На почве изучения законов природы он на короткое время сдружился с отцом Луи-Бертраном Кастелем, изобретателем окулярного клавесина. Вдохновленный теорией света Декарта, Кастель пытался усовершенствовать клавир так, чтобы звучание того или иного тона увязывалось в нем с проекцией того или иного цвета (разные тона он считал окрашенными в синий, красный и желтый цвета, а затем, вслед за трактатом Рамо о “Происхождении гармонии”, стал говорить о “происхождении гармонии цветов”). Тридцать лет Кастель посвятил попыткам построить свой инструмент, используя то цветные полоски бумаги, то цветное стекло (технология и искусство шли нога в ногу: к концу XVIII века немецкий ученый Иоганн Генрих Ламберт задумал создать инструмент, позволявший слушателям наслаждаться музыкой с помощью своих зубов – чтобы ее громкие звуки не будили тех, кто решил вздремнуть). В рецензии на трактат о гармонии Рамо отец Кастель впервые обратил внимание композитора на существование более высоких обертонов, которые издают вибрирующие струны. По всей видимости, прежде Рамо был не в курсе этого феномена, однако его открытие лишь воодушевило его на дальнейшие теоретические изыскания. Его “Новая система теории музыки”, вышедшая в 1726 году, использовала акустические находки Совера; в ней вновь утверждалось, что вся музыка происходит в результате естественного колебания физических тел, которое в силу природных законов дает в качестве первых трех обертонов (октавы, квинты и терции) “идеальное созвучие”. Учитывая этот безотказно работающий акустический механизм, пояснял автор, музыкальная выразительность проистекает из естественного тяготения определенных созвучий к другим определенным созвучиям – получалась своего рода теория музыкальной гравитации.

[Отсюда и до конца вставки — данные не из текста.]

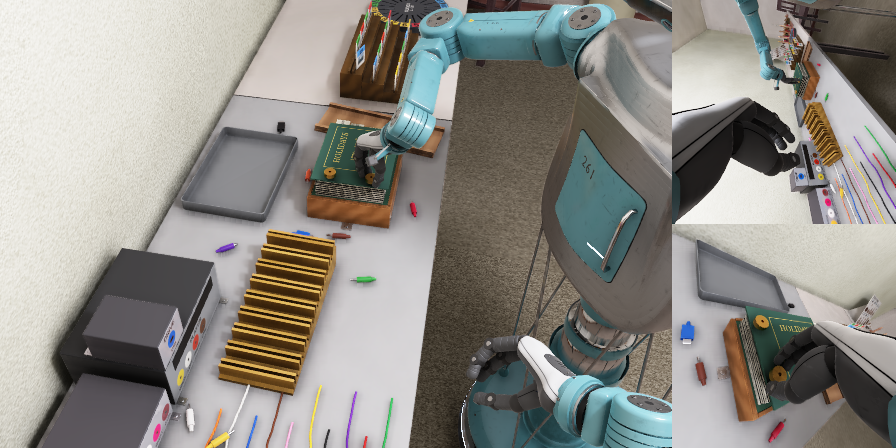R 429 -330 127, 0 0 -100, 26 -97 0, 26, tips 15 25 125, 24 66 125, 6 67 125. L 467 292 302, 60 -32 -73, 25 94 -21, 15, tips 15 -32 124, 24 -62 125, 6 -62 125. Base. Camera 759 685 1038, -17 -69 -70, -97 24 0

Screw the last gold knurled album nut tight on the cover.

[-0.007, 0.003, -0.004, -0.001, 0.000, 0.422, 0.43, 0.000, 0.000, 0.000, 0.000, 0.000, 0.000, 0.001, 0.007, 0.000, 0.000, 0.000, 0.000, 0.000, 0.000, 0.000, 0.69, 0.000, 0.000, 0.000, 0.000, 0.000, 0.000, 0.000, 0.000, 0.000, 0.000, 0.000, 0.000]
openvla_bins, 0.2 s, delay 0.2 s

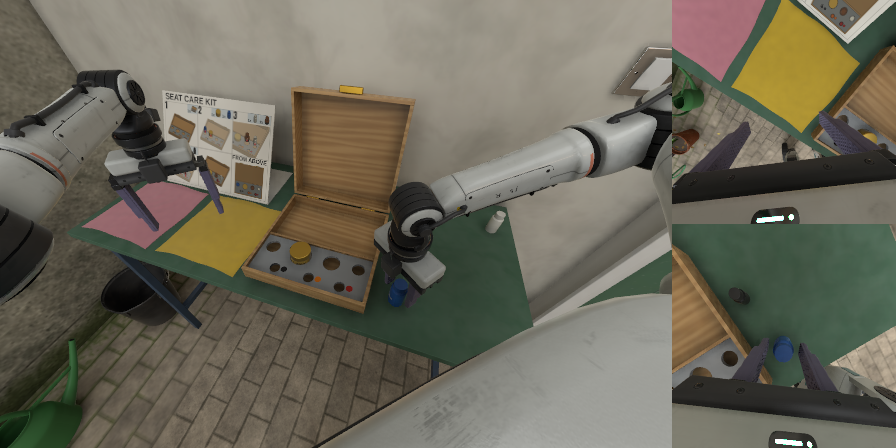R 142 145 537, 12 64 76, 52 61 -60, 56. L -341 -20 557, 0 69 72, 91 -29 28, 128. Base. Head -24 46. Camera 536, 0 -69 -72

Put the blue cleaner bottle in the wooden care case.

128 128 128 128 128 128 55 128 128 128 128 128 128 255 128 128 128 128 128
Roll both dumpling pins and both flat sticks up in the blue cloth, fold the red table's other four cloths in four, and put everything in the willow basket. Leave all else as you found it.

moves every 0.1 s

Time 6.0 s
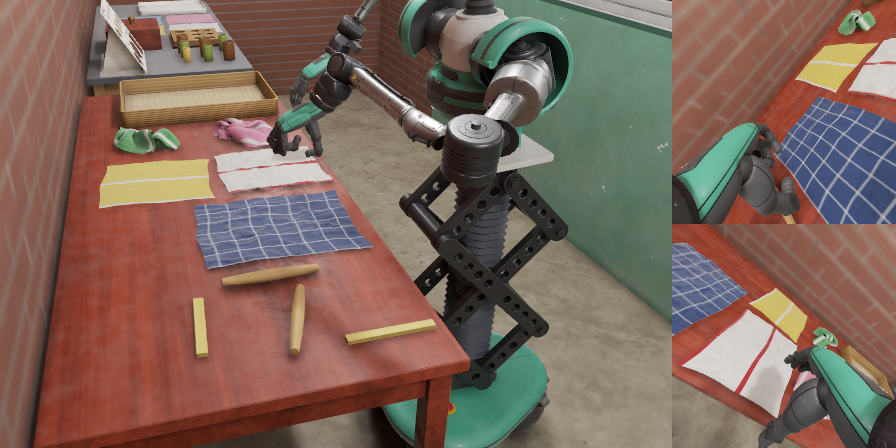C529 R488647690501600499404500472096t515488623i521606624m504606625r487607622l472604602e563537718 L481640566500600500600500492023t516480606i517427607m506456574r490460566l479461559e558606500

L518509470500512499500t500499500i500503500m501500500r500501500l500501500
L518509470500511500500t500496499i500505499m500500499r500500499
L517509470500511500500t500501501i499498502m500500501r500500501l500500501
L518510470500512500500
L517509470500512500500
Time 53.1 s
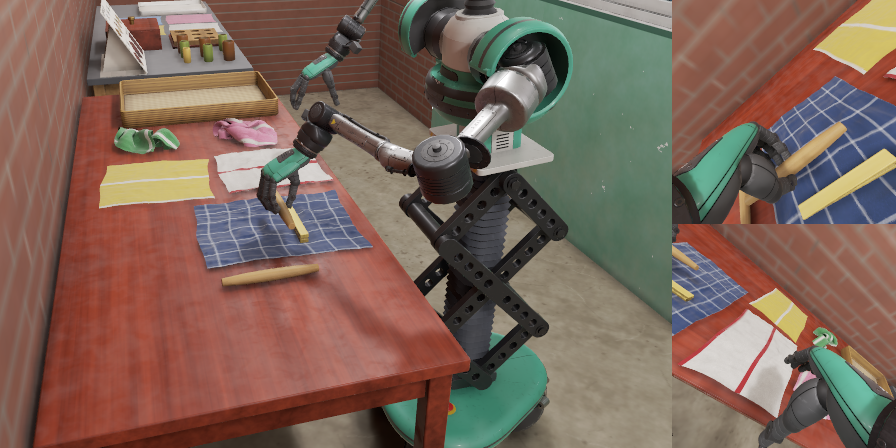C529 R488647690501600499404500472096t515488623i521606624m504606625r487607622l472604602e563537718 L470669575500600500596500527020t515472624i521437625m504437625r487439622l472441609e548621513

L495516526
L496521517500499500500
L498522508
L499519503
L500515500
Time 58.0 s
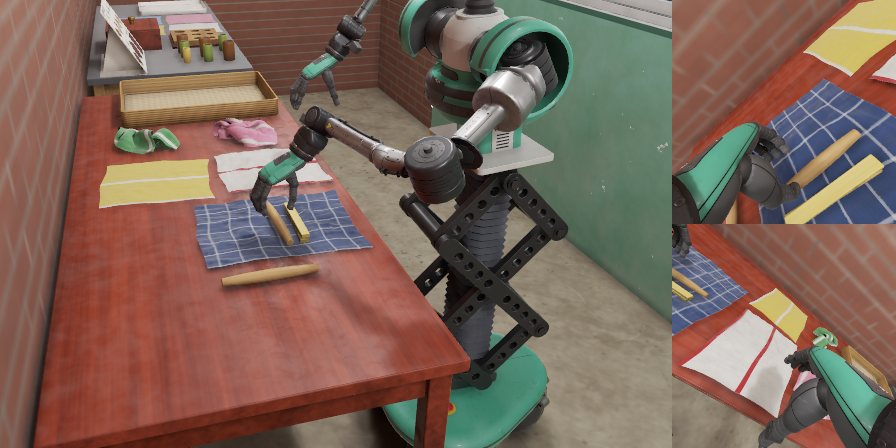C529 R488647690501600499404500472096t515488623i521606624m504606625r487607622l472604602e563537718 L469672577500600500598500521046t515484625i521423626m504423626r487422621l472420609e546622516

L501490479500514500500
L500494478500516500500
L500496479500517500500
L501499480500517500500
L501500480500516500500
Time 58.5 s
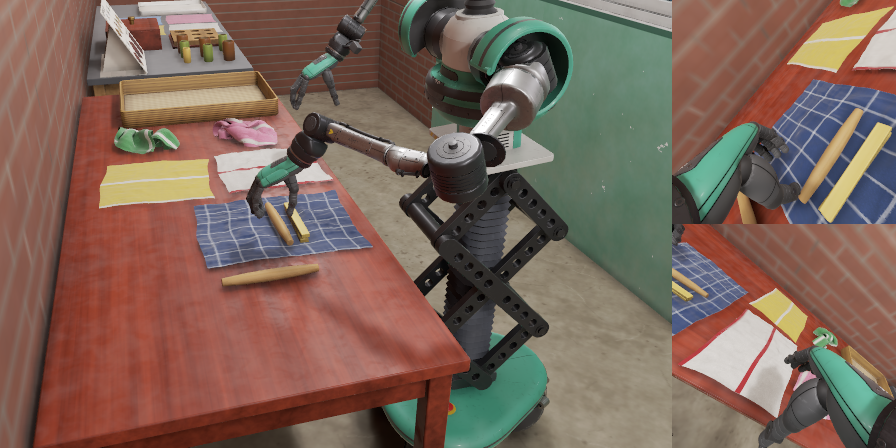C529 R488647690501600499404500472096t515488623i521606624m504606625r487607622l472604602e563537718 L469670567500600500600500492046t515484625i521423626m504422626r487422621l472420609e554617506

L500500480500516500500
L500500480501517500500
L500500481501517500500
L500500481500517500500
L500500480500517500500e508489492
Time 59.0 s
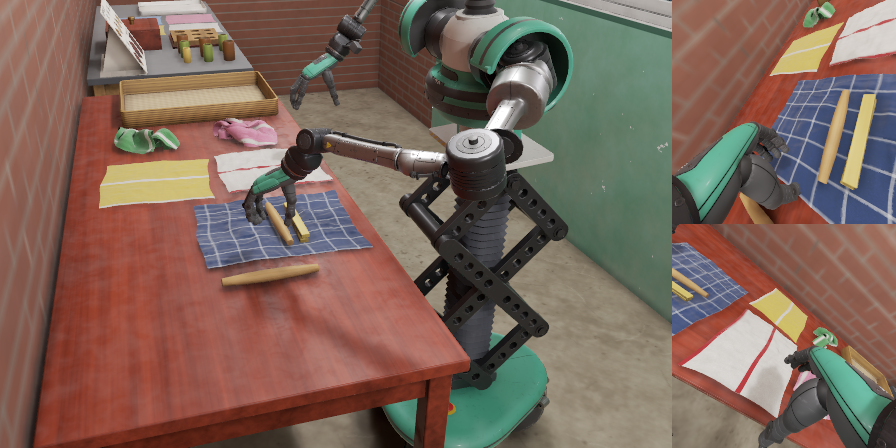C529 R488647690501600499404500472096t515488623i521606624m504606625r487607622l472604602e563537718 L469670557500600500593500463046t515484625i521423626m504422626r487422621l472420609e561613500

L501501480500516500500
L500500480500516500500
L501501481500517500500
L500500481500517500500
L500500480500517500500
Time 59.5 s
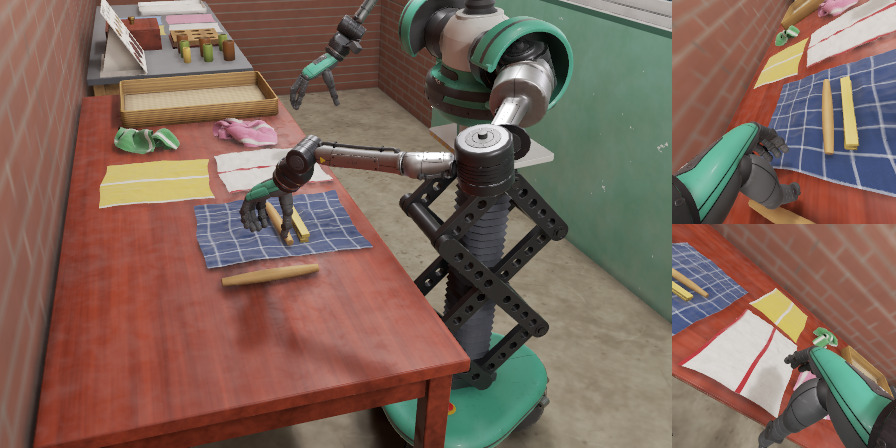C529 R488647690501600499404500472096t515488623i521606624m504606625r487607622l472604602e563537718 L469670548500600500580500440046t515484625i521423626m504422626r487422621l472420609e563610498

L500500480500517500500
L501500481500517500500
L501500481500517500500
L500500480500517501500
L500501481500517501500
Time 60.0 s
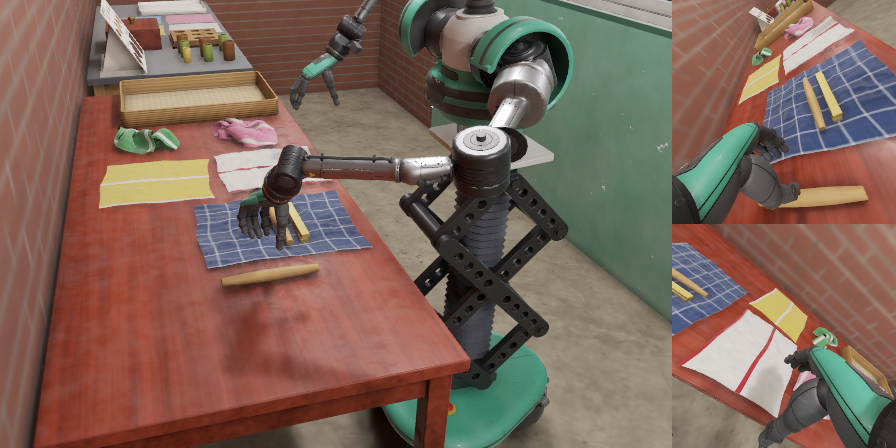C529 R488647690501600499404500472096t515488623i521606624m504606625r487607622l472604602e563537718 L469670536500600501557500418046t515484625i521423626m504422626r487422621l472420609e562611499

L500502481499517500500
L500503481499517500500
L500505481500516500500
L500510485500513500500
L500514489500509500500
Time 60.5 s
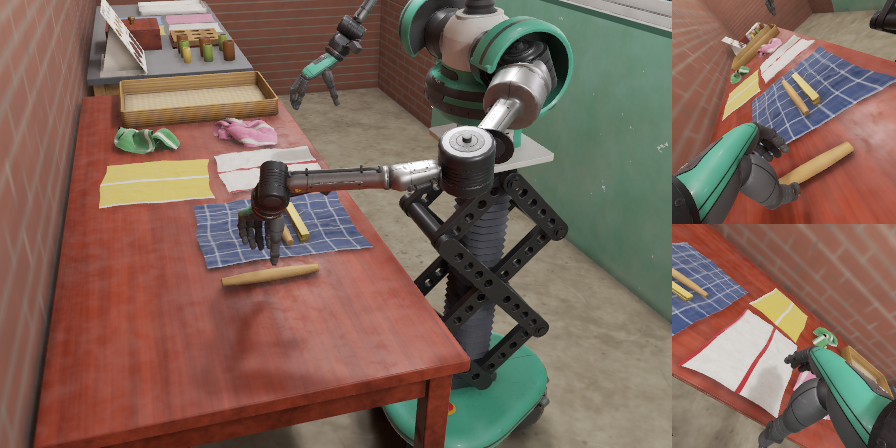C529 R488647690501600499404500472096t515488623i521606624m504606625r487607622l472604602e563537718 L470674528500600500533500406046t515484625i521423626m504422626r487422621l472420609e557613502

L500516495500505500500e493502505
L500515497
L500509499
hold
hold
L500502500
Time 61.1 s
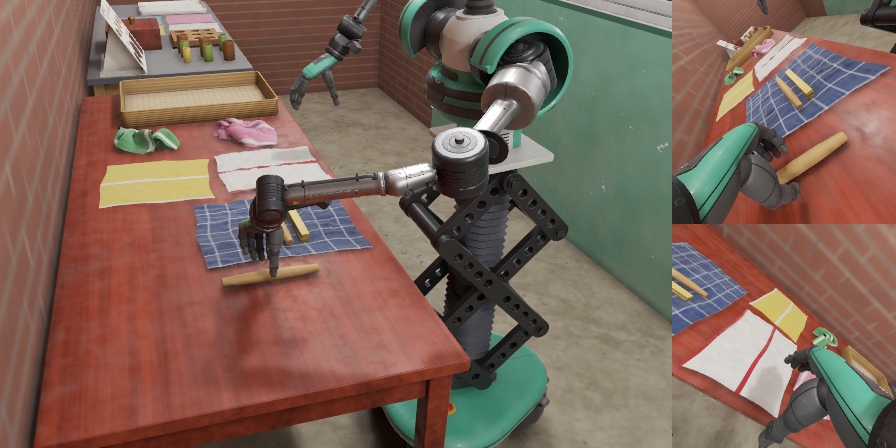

Мощный эффект, на которые были способны мастера гармонии, вооруженные подобными знаниями, описан Дидро в его “Уроках игры на клавесине”:
Если в вас есть хоть толика воображения, если вы умеете чувствовать, если звуки трогают вам душу, если вам присуще легкомыслие, если природа избрала вас для того, чтобы вы ощущали экстаз и передавали его другим, что вы ощутите [когда гармония перейдет из одной тональности в другую]? [Вы будете словно] человек, очнувшийся посреди лабиринта. Он смотрит направо и налево в поисках выхода; в одно мгновение он верит, что близок к концу своих блужданий; он останавливается, затем делает неуверенный, дрожащий шаг по пути, возможно обманчивому, который открывается перед ним… Он воображает пустошь за лесом, которую он должен пересечь; он бежит, отдыхает, снова бежит; он карабкается и карабкается вверх, достигает вершины холма, спускается, спотыкается, падает, поднимается, ушибленный от постоянных падений; он идет, приходит, смотрит вокруг и узнает место своего пробуждения.